Nach dem Beben in Chile: Verspätete Hilfe für die Opfer
Noch immer kommt Hilfe aus dem Ausland kaum an. Der Nationalstolz der chilenischen Regierung behinderte die Lieferungen.
PORTO ALEGRE taz | Am fünften Tag nach dem Erdbeben in Chile hat sich die Lage im Katastrophengebiet an der Pazifikküste leicht entspannt. Alle Orte seien mittlerweile auf dem Landweg zu erreichen, sagte gestern Infrastrukturminister Sergio Bitar. Auch zu massiven Plünderungen wie in den ersten Tagen kam es wegen der Präsenz von mittlerweile 12.000 Soldaten nicht mehr.

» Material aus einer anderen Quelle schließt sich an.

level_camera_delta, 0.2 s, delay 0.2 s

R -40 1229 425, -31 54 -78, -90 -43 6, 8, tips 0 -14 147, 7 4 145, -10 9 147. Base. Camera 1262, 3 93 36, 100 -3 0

Im Großraum Concepción, wo eine Million Menschen leben, verlängerte die Armee die Ausgangssperre auf 18 Stunden bis zwölf Uhr mittags. Wasser und Strom gab es nur in wenigen Bezirken.
Die amtlich bestätigte Zahl der Toten lag am Mittwochmorgen bei 799, Hunderte werden immer noch vermisst. Vom stärksten Beben der letzten 50 Jahre sind zwei Millionen Menschen betroffen. Vielerorts trafen erst am Dienstag die ersten Hilfslieferungen ein. "Ich verstehe es nicht", sagte Sandra González aus der Provinzhauptstadt Talca. "Nach Haiti hat unsere Regierung innerhalb von 12 Stunden Hilfsgüter geliefert."
Die erste Hilfe aus dem Ausland, die die Regierung offiziell entgegennahm, waren 62 Satellitentelefone, die US-Außenministerin Hillary Clinton tags darauf im Gepäck hatte - und das, obwohl erste Hilfsangebote aus aller Welt bereits wenige Stunden nach der Katastrophe eingetroffen waren. Etliche Regierungen und die UN wurden mit der Auskunft hingehalten, man müsse erst eine Liste mit den benötigen Gütern ausarbeiten, berichtete die Tageszeitung La Tercera. So habe Israel schon am Samstag Feldlazarette, mobile Brücken und Wasserreinigungsanlagen angeboten, doch die stereotype Antwort habe gelautet: "Alles unter Kontrolle."
Außenminister Mariano Fernández sagte: "Wir sind dankbar für die Angebote, aber wir wollen die Hilfen nicht behindern, die andere Länder wie Haiti nötiger haben." Dennoch lobte die stellvertretende UN-Nothilfekoordinatorin Catherine Bragg am Dienstag die "klare Führung" der Regierung.
Streit gab es auch darüber, ob durch klare Tsunamiwarnungen nicht Hunderte vor den Sturmwellen hätten gerettet werden können, die eine halbe Stunde nach dem Beben der Stärke 8,8 über die Küstenorte hereinbrachen. Die ersten Informationen der Marine seien so ungenau gewesen, dass klare Anweisungen unmöglich gewesen seien, sagte Zivilschutz-Chefin Carmen Fernández. Die Bevölkerung sei nicht ausreichend auf derartige Katastrophen vorbereitet, räumte sie ein, "dafür haben wir keinen Etat."